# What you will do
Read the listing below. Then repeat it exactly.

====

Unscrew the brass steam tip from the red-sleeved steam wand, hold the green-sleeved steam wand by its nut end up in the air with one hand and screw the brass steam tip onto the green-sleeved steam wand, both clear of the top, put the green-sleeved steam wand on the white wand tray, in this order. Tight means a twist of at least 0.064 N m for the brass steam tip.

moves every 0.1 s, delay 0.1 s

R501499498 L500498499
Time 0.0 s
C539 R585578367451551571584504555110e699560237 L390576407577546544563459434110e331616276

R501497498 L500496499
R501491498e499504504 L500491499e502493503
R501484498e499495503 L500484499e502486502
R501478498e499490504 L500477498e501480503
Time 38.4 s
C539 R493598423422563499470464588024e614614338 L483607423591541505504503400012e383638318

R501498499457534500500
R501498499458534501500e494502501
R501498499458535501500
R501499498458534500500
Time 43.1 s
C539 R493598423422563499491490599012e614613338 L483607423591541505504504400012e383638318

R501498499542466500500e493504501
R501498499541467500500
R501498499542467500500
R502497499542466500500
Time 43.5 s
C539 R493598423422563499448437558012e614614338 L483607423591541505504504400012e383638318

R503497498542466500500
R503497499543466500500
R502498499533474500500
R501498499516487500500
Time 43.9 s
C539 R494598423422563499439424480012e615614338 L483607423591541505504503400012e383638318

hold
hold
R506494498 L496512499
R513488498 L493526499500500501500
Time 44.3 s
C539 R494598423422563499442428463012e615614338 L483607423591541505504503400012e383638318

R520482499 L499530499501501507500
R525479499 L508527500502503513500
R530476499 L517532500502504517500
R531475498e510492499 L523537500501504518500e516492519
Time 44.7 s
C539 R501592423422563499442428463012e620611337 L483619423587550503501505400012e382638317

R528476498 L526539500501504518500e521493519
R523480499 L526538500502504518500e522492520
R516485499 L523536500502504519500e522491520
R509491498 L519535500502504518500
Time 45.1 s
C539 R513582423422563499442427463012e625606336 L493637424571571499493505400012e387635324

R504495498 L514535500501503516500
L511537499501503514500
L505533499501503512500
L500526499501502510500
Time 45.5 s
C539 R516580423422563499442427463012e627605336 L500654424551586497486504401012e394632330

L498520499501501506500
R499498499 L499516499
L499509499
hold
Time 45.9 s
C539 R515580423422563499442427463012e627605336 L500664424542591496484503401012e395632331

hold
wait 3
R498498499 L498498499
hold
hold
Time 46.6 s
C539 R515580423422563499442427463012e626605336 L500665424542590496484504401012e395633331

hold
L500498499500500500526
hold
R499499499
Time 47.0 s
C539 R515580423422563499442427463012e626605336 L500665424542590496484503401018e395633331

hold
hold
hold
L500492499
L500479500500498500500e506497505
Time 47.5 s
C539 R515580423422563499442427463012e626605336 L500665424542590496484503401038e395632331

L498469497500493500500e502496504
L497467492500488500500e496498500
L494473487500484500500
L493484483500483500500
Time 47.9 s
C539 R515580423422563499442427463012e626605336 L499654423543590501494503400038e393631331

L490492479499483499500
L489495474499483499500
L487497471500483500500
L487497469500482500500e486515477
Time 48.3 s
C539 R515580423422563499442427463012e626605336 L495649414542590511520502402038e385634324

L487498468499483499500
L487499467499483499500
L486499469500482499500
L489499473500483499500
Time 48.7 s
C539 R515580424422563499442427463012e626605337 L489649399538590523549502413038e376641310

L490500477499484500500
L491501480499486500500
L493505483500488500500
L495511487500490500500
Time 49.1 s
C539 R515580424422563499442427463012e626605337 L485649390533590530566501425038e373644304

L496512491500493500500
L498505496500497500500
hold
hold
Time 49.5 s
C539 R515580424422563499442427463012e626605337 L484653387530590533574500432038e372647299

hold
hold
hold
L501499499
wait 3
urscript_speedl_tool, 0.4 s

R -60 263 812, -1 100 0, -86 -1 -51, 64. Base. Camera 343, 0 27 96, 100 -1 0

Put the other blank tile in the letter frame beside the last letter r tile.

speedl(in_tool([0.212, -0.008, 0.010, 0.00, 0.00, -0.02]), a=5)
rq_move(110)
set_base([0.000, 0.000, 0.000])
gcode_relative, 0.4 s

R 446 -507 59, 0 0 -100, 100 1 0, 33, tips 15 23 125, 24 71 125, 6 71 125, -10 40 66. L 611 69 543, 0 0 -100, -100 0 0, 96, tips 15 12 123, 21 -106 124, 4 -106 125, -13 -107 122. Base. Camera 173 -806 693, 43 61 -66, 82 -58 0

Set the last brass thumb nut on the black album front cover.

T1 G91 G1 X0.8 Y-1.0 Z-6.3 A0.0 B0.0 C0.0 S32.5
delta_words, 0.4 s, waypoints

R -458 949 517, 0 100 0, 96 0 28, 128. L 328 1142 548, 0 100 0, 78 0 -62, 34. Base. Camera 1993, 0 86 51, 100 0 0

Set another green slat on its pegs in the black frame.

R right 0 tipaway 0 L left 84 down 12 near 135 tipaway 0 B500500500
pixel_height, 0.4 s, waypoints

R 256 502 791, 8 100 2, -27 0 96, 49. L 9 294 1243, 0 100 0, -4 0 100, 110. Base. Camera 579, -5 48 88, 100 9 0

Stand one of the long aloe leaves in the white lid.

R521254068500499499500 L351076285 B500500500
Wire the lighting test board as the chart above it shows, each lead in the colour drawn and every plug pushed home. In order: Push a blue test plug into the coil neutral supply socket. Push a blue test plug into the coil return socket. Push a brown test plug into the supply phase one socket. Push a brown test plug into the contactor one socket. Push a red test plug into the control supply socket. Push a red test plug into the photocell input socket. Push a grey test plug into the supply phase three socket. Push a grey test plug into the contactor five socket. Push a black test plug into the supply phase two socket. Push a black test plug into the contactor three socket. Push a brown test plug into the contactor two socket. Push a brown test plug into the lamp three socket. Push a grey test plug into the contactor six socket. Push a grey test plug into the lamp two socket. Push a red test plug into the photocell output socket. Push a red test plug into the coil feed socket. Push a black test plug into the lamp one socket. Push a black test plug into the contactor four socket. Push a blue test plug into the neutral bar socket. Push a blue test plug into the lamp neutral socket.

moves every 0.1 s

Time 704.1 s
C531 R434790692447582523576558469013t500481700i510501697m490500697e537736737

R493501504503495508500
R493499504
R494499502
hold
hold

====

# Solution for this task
Unscrew the brass steam tip from the red-sleeved steam wand, hold the green-sleeved steam wand by its nut end up in the air with one hand and screw the brass steam tip onto the green-sleeved steam wand, both clear of the top, put the green-sleeved steam wand on the white wand tray, in this order. Tight means a twist of at least 0.064 N m for the brass steam tip.

moves every 0.1 s, delay 0.1 s

R501499498 L500498499
Time 0.0 s
C539 R585578367451551571584504555110e699560237 L390576407577546544563459434110e331616276

R501497498 L500496499
R501491498e499504504 L500491499e502493503
R501484498e499495503 L500484499e502486502
R501478498e499490504 L500477498e501480503
Time 38.4 s
C539 R493598423422563499470464588024e614614338 L483607423591541505504503400012e383638318

R501498499457534500500
R501498499458534501500e494502501
R501498499458535501500
R501499498458534500500
Time 43.1 s
C539 R493598423422563499491490599012e614613338 L483607423591541505504504400012e383638318

R501498499542466500500e493504501
R501498499541467500500
R501498499542467500500
R502497499542466500500
Time 43.5 s
C539 R493598423422563499448437558012e614614338 L483607423591541505504504400012e383638318

R503497498542466500500
R503497499543466500500
R502498499533474500500
R501498499516487500500
Time 43.9 s
C539 R494598423422563499439424480012e615614338 L483607423591541505504503400012e383638318

hold
hold
R506494498 L496512499
R513488498 L493526499500500501500
Time 44.3 s
C539 R494598423422563499442428463012e615614338 L483607423591541505504503400012e383638318

R520482499 L499530499501501507500
R525479499 L508527500502503513500
R530476499 L517532500502504517500
R531475498e510492499 L523537500501504518500e516492519
Time 44.7 s
C539 R501592423422563499442428463012e620611337 L483619423587550503501505400012e382638317

R528476498 L526539500501504518500e521493519
R523480499 L526538500502504518500e522492520
R516485499 L523536500502504519500e522491520
R509491498 L519535500502504518500
Time 45.1 s
C539 R513582423422563499442427463012e625606336 L493637424571571499493505400012e387635324

R504495498 L514535500501503516500
L511537499501503514500
L505533499501503512500
L500526499501502510500
Time 45.5 s
C539 R516580423422563499442427463012e627605336 L500654424551586497486504401012e394632330

L498520499501501506500
R499498499 L499516499
L499509499
hold
Time 45.9 s
C539 R515580423422563499442427463012e627605336 L500664424542591496484503401012e395632331

hold
wait 3
R498498499 L498498499
hold
hold
Time 46.6 s
C539 R515580423422563499442427463012e626605336 L500665424542590496484504401012e395633331

hold
L500498499500500500526
hold
R499499499
Time 47.0 s
C539 R515580423422563499442427463012e626605336 L500665424542590496484503401018e395633331

hold
hold
hold
L500492499
L500479500500498500500e506497505
Time 47.5 s
C539 R515580423422563499442427463012e626605336 L500665424542590496484503401038e395632331

L498469497500493500500e502496504
L497467492500488500500e496498500
L494473487500484500500
L493484483500483500500
Time 47.9 s
C539 R515580423422563499442427463012e626605336 L499654423543590501494503400038e393631331

L490492479499483499500
L489495474499483499500
L487497471500483500500
L487497469500482500500e486515477
Time 48.3 s
C539 R515580423422563499442427463012e626605336 L495649414542590511520502402038e385634324

L487498468499483499500
L487499467499483499500
L486499469500482499500
L489499473500483499500
Time 48.7 s
C539 R515580424422563499442427463012e626605337 L489649399538590523549502413038e376641310

L490500477499484500500
L491501480499486500500
L493505483500488500500
L495511487500490500500
Time 49.1 s
C539 R515580424422563499442427463012e626605337 L485649390533590530566501425038e373644304

L496512491500493500500
L498505496500497500500
hold
hold
Time 49.5 s
C539 R515580424422563499442427463012e626605337 L484653387530590533574500432038e372647299

hold
hold
hold
L501499499
wait 3
urscript_speedl_tool, 0.4 s

R -60 263 812, -1 100 0, -86 -1 -51, 64. Base. Camera 343, 0 27 96, 100 -1 0

Put the other blank tile in the letter frame beside the last letter r tile.

speedl(in_tool([0.212, -0.008, 0.010, 0.00, 0.00, -0.02]), a=5)
rq_move(110)
set_base([0.000, 0.000, 0.000])
gcode_relative, 0.4 s

R 446 -507 59, 0 0 -100, 100 1 0, 33, tips 15 23 125, 24 71 125, 6 71 125, -10 40 66. L 611 69 543, 0 0 -100, -100 0 0, 96, tips 15 12 123, 21 -106 124, 4 -106 125, -13 -107 122. Base. Camera 173 -806 693, 43 61 -66, 82 -58 0

Set the last brass thumb nut on the black album front cover.

T1 G91 G1 X0.8 Y-1.0 Z-6.3 A0.0 B0.0 C0.0 S32.5
delta_words, 0.4 s, waypoints

R -458 949 517, 0 100 0, 96 0 28, 128. L 328 1142 548, 0 100 0, 78 0 -62, 34. Base. Camera 1993, 0 86 51, 100 0 0

Set another green slat on its pegs in the black frame.

R right 0 tipaway 0 L left 84 down 12 near 135 tipaway 0 B500500500
pixel_height, 0.4 s, waypoints

R 256 502 791, 8 100 2, -27 0 96, 49. L 9 294 1243, 0 100 0, -4 0 100, 110. Base. Camera 579, -5 48 88, 100 9 0

Stand one of the long aloe leaves in the white lid.

R521254068500499499500 L351076285 B500500500
Wire the lighting test board as the chart above it shows, each lead in the colour drawn and every plug pushed home. In order: Push a blue test plug into the coil neutral supply socket. Push a blue test plug into the coil return socket. Push a brown test plug into the supply phase one socket. Push a brown test plug into the contactor one socket. Push a red test plug into the control supply socket. Push a red test plug into the photocell input socket. Push a grey test plug into the supply phase three socket. Push a grey test plug into the contactor five socket. Push a black test plug into the supply phase two socket. Push a black test plug into the contactor three socket. Push a brown test plug into the contactor two socket. Push a brown test plug into the lamp three socket. Push a grey test plug into the contactor six socket. Push a grey test plug into the lamp two socket. Push a red test plug into the photocell output socket. Push a red test plug into the coil feed socket. Push a black test plug into the lamp one socket. Push a black test plug into the contactor four socket. Push a blue test plug into the neutral bar socket. Push a blue test plug into the lamp neutral socket.

moves every 0.1 s

Time 704.1 s
C531 R434790692447582523576558469013t500481700i510501697m490500697e537736737

R493501504503495508500
R493499504
R494499502
hold
hold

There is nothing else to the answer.